Ok, I've looked at the bz now, and the rest of the trace is kswapd
locking an inode from the superblock shrinker. That means I'm pretty
certain this is a false positive and has nothing to do with whatever
hang is occuring on the user's machine.

These:

Oct 09 14:00:18 kernel: DMA-API: cacheline tracking ENOMEM, dma-debug disabled

occur when a radix_tree_insert() call fails, but I don't see a
radix_tree_preload() call anywhere around that code to ensure the
radix tree insert has memory available before locks are taken and
the insert is attempted. Ahhhh:

static RADIX_TREE(dma_active_cacheline, GFP_NOWAIT);

Seems like that is guaranteed to fail under mempry pressure as it
won't allow memory reclaim to block waiting for progress to be made.

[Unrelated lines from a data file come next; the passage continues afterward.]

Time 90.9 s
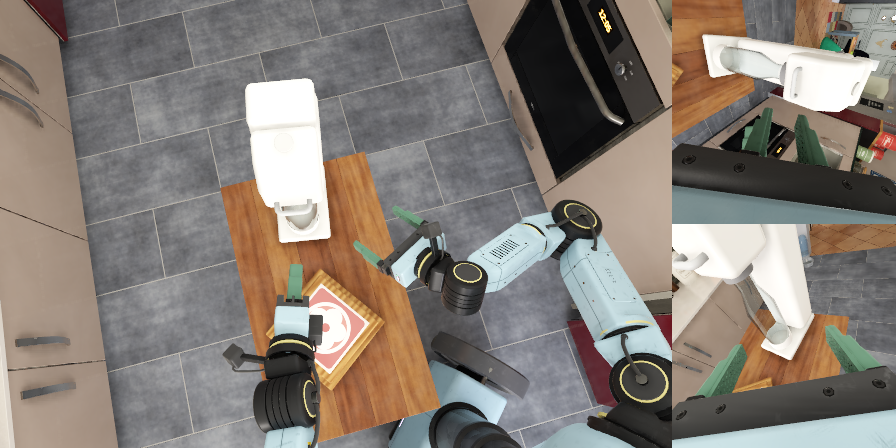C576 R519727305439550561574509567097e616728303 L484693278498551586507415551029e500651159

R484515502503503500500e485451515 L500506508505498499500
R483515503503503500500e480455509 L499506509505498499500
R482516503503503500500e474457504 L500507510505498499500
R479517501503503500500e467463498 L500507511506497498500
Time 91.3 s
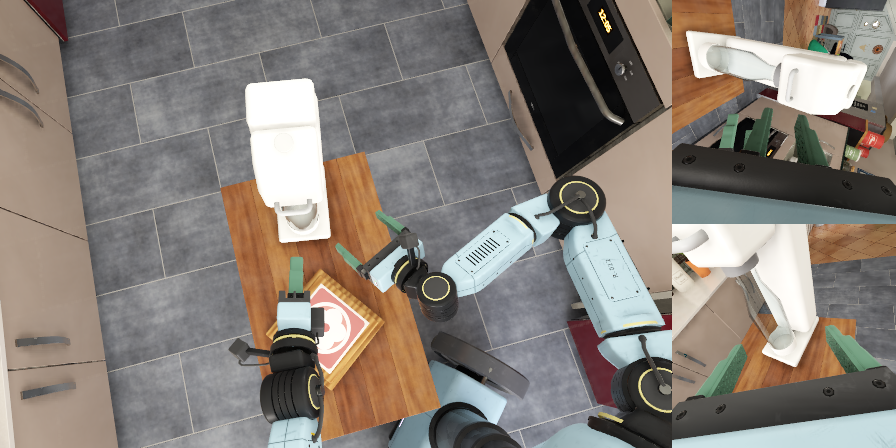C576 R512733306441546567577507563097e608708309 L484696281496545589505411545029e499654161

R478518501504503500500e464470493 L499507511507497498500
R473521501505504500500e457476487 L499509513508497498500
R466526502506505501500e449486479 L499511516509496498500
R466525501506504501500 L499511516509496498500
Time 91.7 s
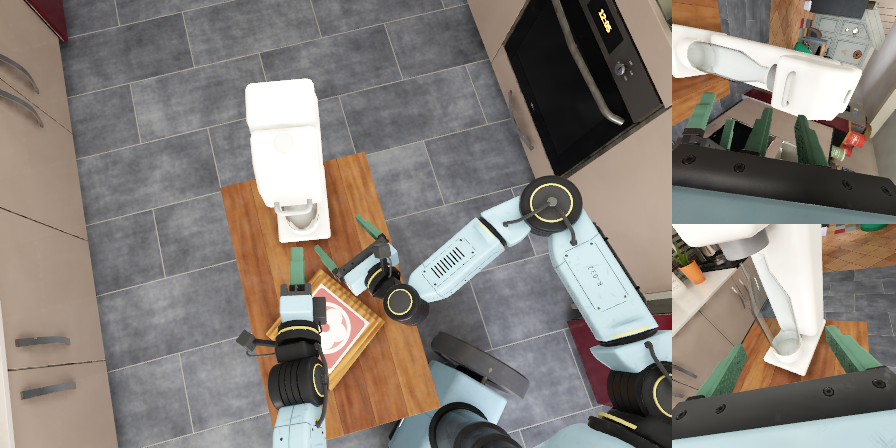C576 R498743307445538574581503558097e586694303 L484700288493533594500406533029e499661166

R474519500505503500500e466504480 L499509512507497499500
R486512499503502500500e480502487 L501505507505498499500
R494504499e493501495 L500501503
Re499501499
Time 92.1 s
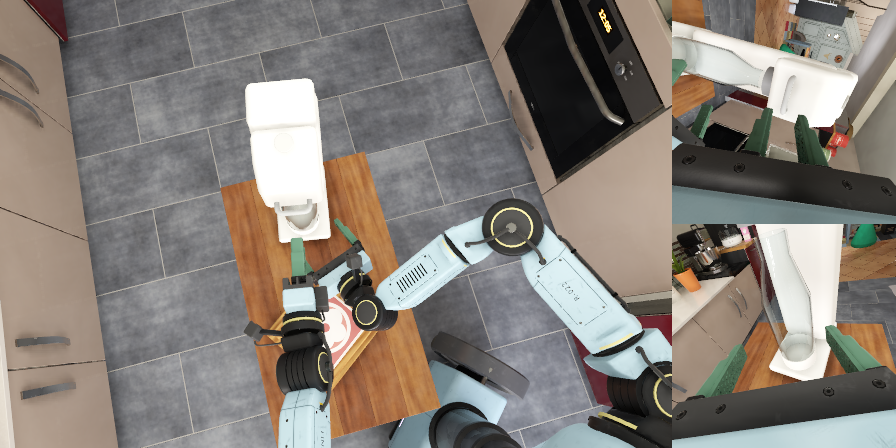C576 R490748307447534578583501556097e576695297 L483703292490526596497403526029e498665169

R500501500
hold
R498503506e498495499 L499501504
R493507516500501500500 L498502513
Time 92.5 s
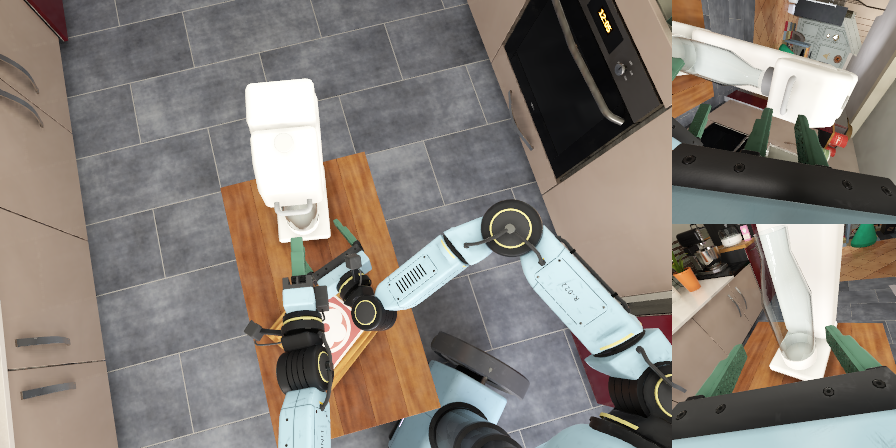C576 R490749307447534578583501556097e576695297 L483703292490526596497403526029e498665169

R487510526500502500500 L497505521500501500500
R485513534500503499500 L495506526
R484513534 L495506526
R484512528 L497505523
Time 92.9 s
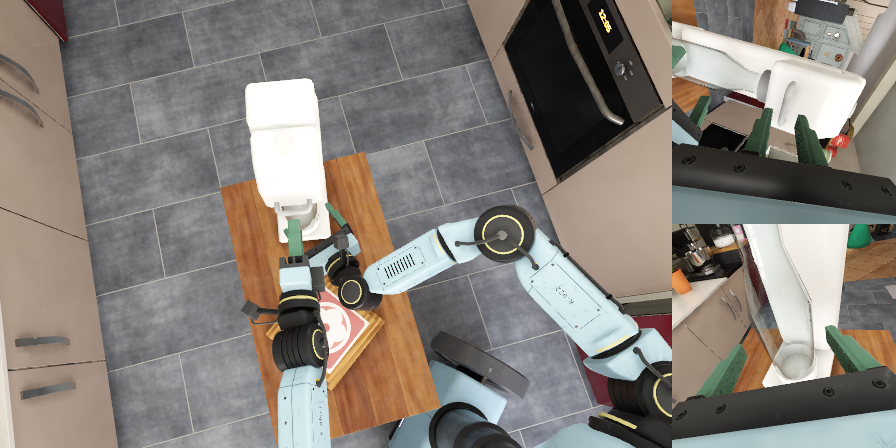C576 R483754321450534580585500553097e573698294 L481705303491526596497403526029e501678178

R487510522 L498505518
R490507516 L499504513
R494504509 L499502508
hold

Hence I see nothing in the bug to back up the assertions that
"Everyone who uses a swapfile on XFS filesystem seem affected by
this hang up." There's no evidence at all that even points the
subsystem that has hung. sysrq-w, sysrq-l and sysrq-t output are the
first things we need from that machine to see if/where it is
actually hung...

Cheers,

Dave.
Comment 13 GoodMirek 2020-04-07 05:36:20 UTC
The issue does not happen with kernel 5.5.13.